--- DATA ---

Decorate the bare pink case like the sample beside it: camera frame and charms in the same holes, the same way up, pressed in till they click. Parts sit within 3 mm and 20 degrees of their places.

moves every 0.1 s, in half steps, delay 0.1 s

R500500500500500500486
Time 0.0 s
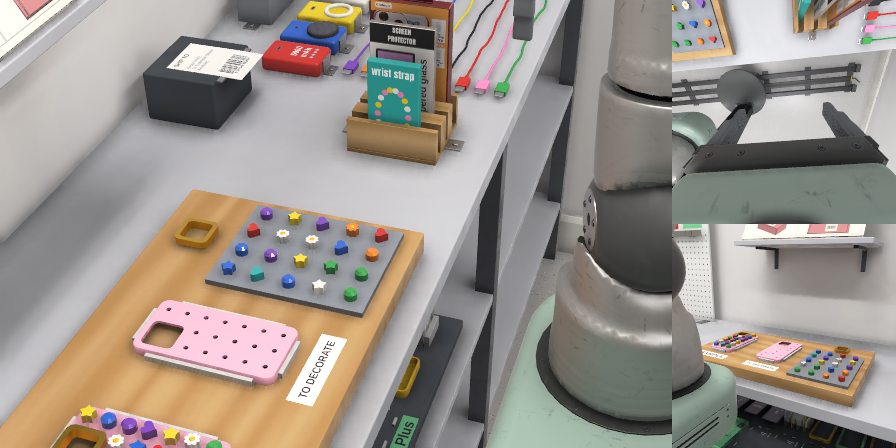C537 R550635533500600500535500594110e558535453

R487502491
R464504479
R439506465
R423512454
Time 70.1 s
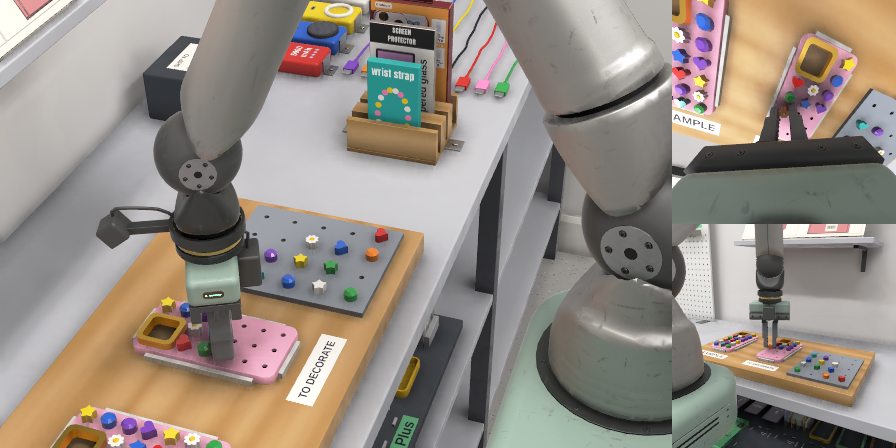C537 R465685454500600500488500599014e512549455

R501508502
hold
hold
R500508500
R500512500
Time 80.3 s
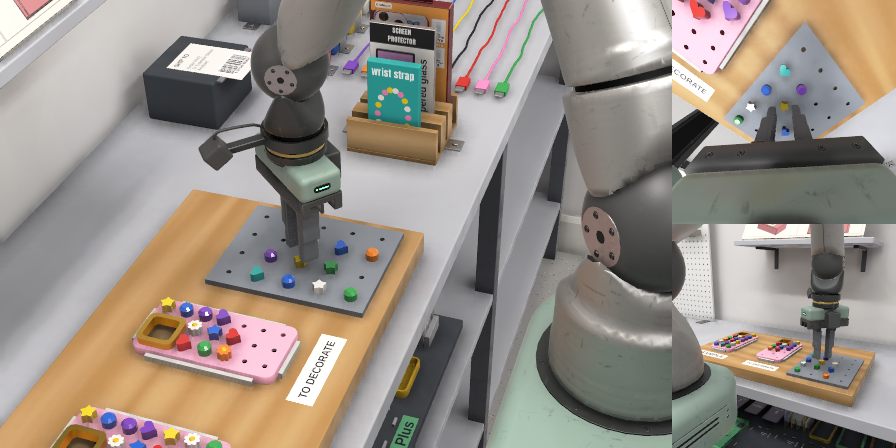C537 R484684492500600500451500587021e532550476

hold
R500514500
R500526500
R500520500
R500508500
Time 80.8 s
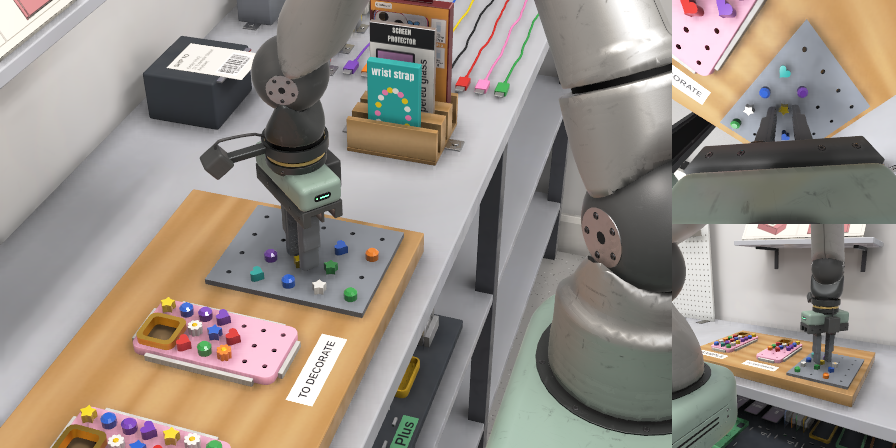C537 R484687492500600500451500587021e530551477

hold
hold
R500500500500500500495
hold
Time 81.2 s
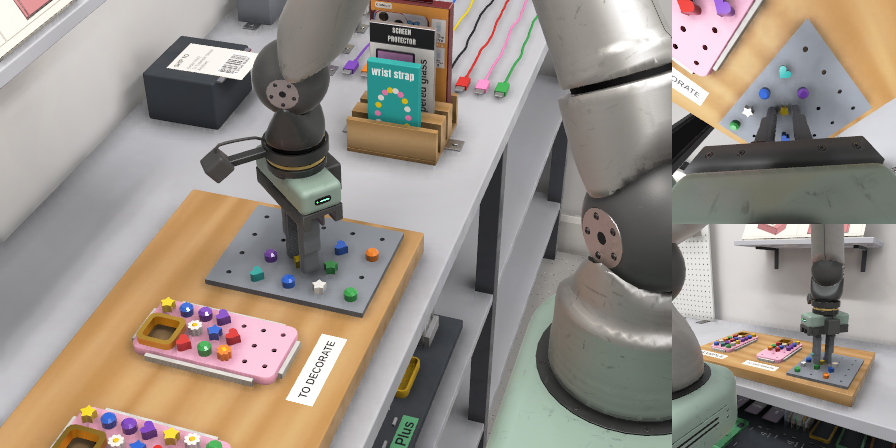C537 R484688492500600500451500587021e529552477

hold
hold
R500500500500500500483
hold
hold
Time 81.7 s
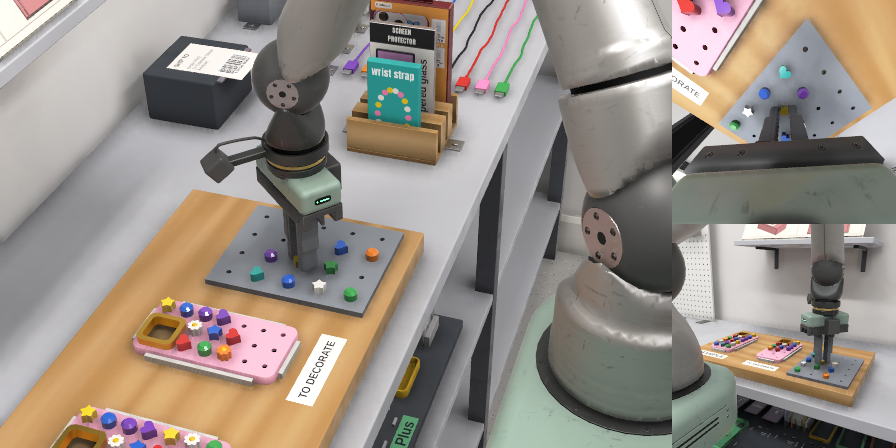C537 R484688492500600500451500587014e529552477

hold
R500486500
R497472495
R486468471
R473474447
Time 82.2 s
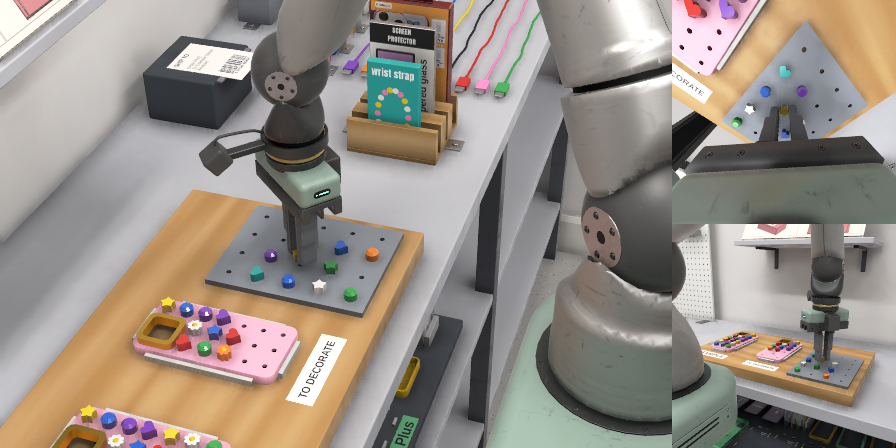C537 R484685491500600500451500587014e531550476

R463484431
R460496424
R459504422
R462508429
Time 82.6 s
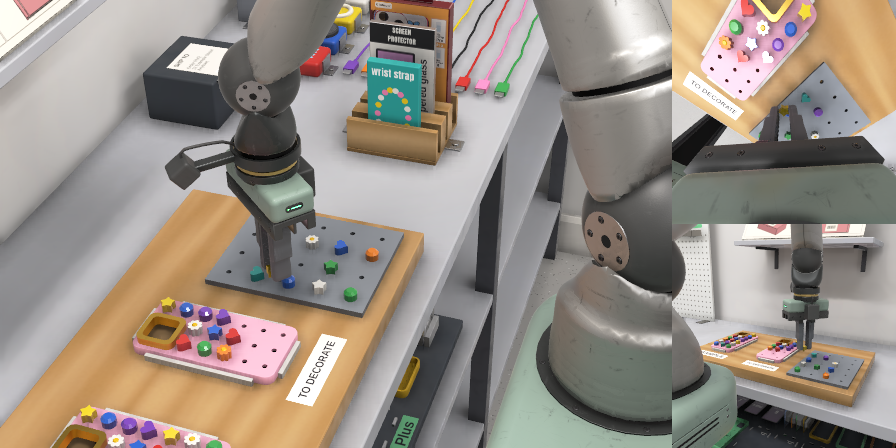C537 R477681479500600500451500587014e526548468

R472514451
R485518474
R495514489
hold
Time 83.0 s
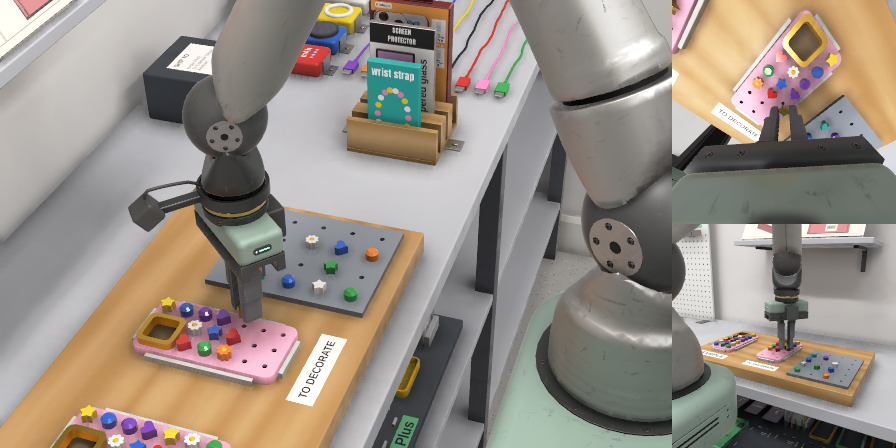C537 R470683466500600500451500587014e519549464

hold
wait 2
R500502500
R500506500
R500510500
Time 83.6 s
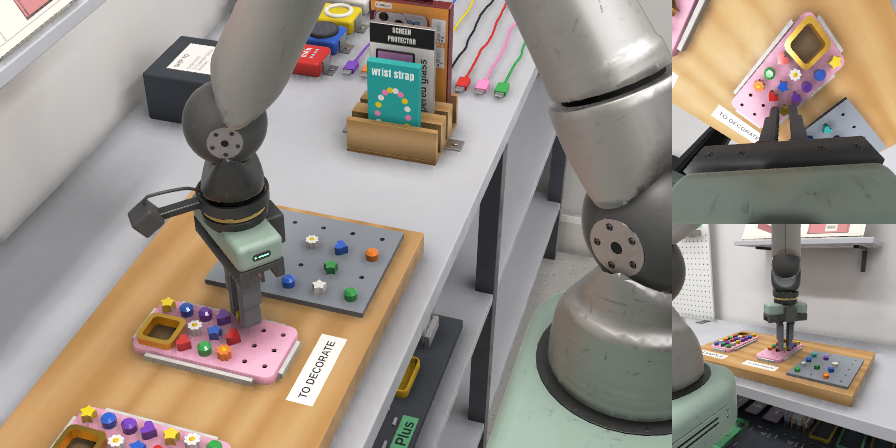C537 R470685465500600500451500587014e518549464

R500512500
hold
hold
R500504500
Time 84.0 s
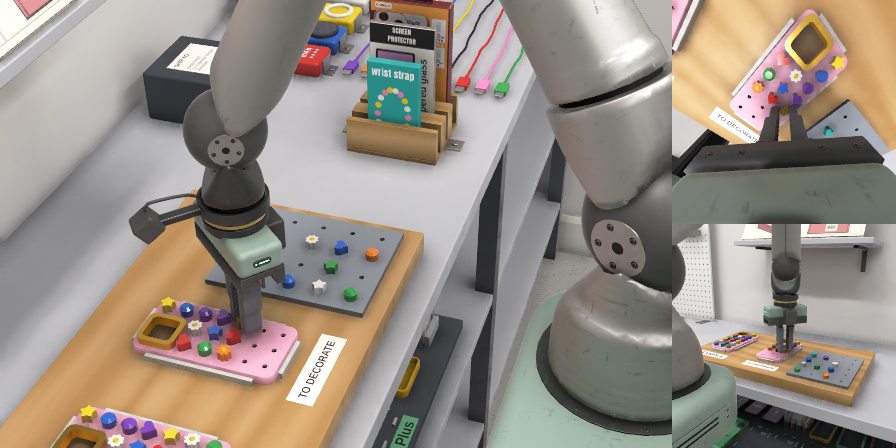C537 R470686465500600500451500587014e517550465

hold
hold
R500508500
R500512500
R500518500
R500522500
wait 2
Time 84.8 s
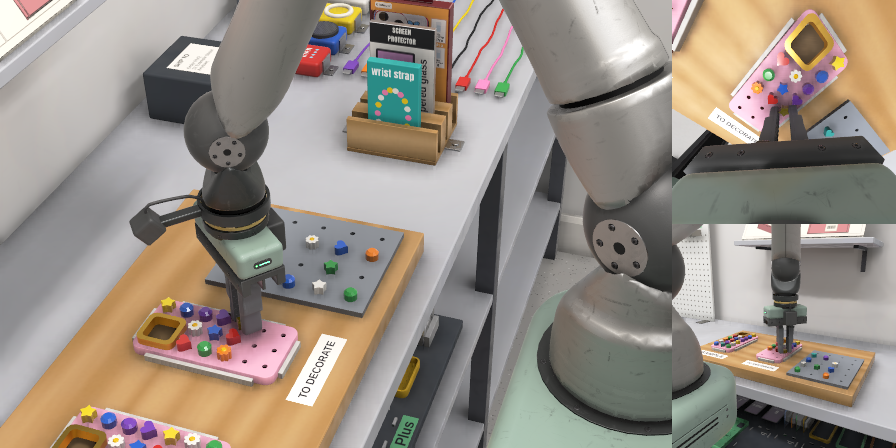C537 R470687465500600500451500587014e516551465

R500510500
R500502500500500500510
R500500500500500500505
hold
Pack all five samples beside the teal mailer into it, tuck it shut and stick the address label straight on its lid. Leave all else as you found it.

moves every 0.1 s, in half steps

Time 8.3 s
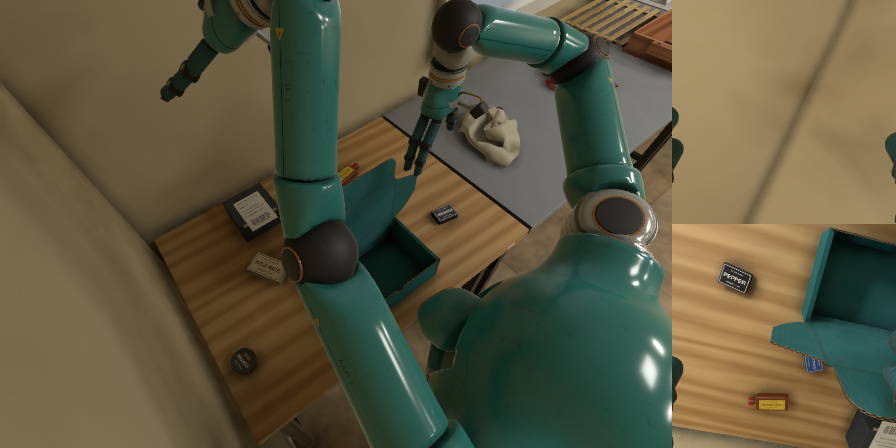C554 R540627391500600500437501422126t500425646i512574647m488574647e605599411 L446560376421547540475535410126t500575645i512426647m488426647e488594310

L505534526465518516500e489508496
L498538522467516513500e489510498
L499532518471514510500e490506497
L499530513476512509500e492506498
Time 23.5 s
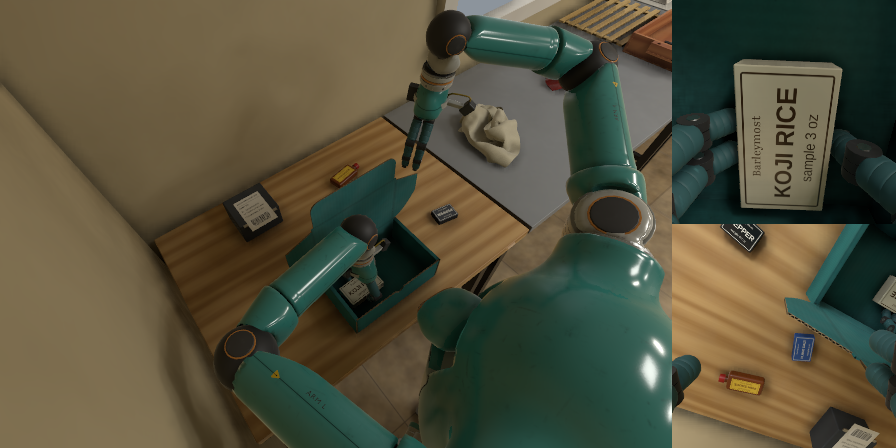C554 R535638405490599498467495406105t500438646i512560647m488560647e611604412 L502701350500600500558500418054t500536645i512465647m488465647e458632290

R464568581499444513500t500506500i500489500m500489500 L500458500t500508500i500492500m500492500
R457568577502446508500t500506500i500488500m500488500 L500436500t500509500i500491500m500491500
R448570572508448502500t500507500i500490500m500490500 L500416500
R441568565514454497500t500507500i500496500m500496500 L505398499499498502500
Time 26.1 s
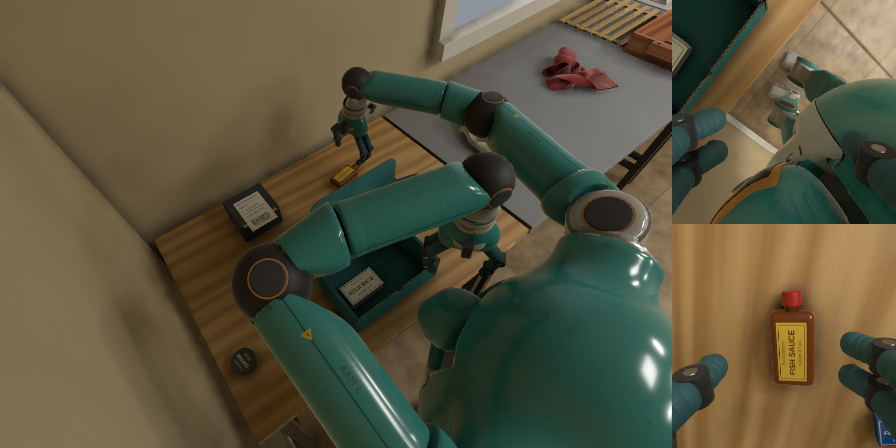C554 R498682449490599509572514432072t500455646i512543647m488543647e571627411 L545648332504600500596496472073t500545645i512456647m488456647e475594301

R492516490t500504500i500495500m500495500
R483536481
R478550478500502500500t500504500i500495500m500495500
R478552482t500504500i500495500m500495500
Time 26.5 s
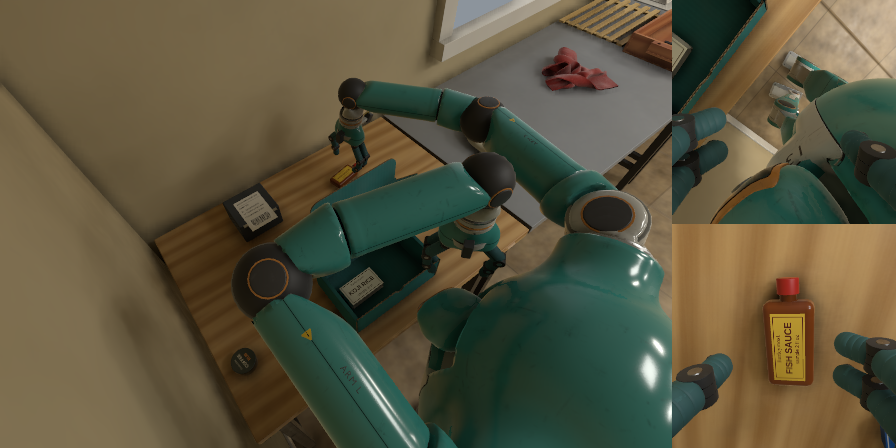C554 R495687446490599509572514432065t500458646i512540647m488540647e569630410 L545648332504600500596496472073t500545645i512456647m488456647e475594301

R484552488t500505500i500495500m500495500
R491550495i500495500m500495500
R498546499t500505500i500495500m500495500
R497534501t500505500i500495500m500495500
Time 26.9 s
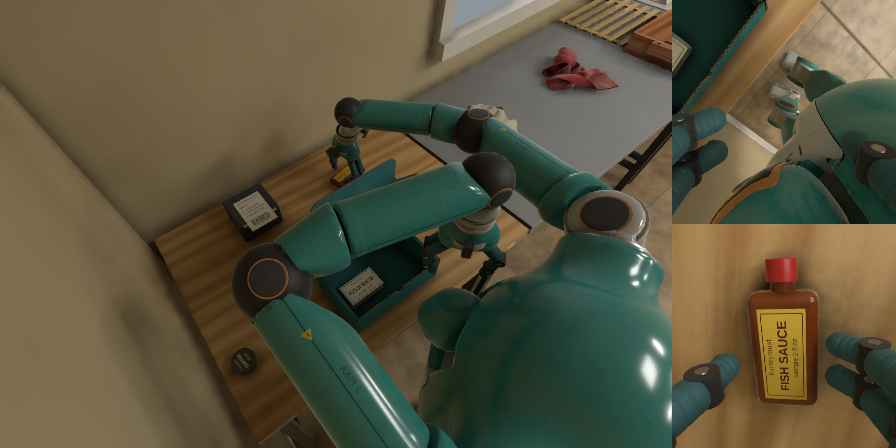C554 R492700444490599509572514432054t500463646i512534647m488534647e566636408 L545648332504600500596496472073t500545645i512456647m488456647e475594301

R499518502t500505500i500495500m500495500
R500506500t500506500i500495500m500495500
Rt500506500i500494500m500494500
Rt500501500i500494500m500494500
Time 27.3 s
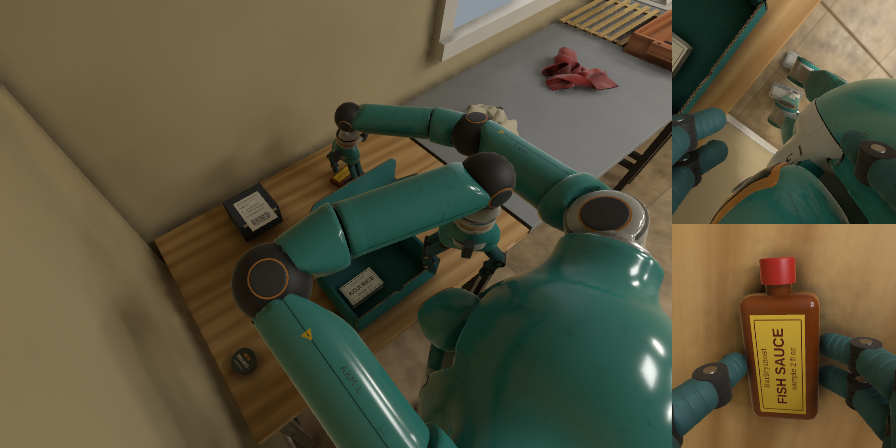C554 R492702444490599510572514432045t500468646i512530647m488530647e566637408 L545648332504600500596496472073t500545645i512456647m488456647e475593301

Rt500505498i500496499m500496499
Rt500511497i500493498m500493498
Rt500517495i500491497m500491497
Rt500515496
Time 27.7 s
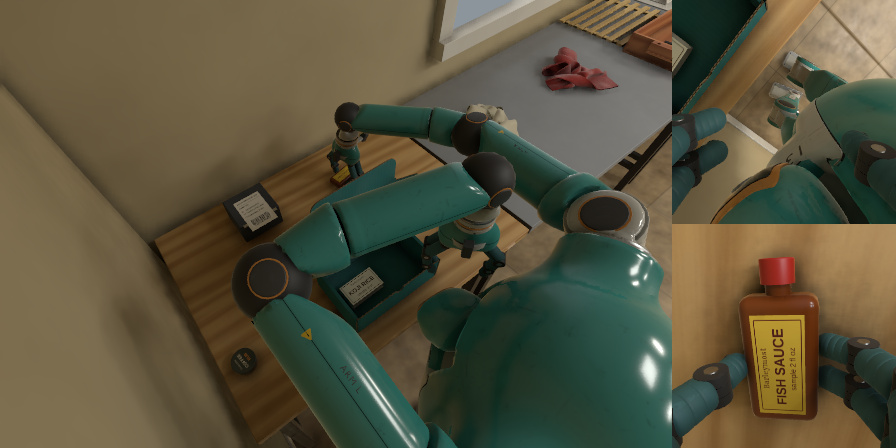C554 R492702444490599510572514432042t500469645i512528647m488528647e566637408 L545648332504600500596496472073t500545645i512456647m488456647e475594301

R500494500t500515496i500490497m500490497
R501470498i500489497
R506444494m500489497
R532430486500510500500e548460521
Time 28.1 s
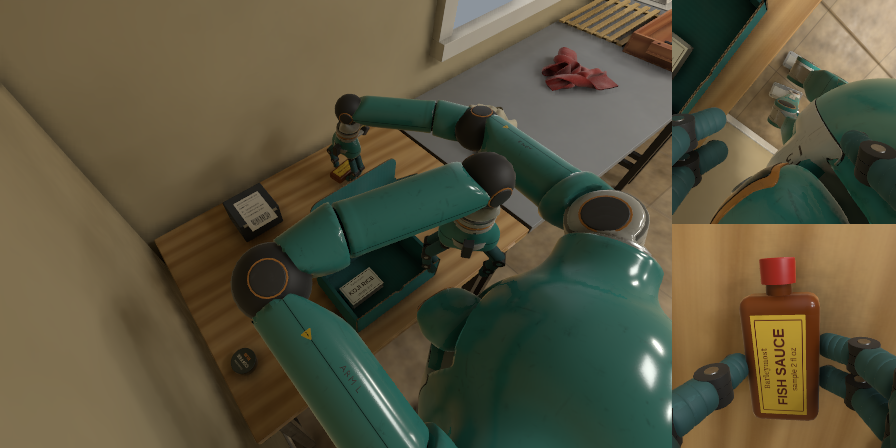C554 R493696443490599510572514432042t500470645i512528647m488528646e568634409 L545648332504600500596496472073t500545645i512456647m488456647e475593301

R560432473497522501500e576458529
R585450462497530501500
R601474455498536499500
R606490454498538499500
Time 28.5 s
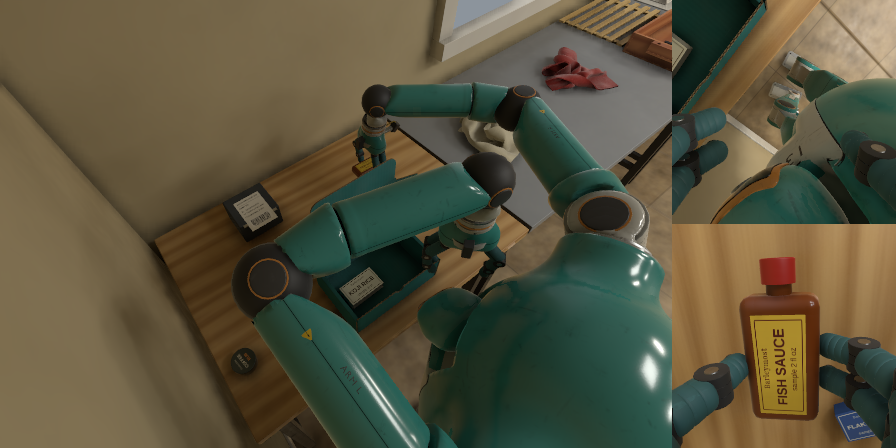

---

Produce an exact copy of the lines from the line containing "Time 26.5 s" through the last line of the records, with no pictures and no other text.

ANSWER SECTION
Time 26.5 s
C554 R495687446490599509572514432065t500458646i512540647m488540647e569630410 L545648332504600500596496472073t500545645i512456647m488456647e475594301

R484552488t500505500i500495500m500495500
R491550495i500495500m500495500
R498546499t500505500i500495500m500495500
R497534501t500505500i500495500m500495500
Time 26.9 s
C554 R492700444490599509572514432054t500463646i512534647m488534647e566636408 L545648332504600500596496472073t500545645i512456647m488456647e475594301

R499518502t500505500i500495500m500495500
R500506500t500506500i500495500m500495500
Rt500506500i500494500m500494500
Rt500501500i500494500m500494500
Time 27.3 s
C554 R492702444490599510572514432045t500468646i512530647m488530647e566637408 L545648332504600500596496472073t500545645i512456647m488456647e475593301

Rt500505498i500496499m500496499
Rt500511497i500493498m500493498
Rt500517495i500491497m500491497
Rt500515496
Time 27.7 s
C554 R492702444490599510572514432042t500469645i512528647m488528647e566637408 L545648332504600500596496472073t500545645i512456647m488456647e475594301

R500494500t500515496i500490497m500490497
R501470498i500489497
R506444494m500489497
R532430486500510500500e548460521
Time 28.1 s
C554 R493696443490599510572514432042t500470645i512528647m488528646e568634409 L545648332504600500596496472073t500545645i512456647m488456647e475593301

R560432473497522501500e576458529
R585450462497530501500
R601474455498536499500
R606490454498538499500
Time 28.5 s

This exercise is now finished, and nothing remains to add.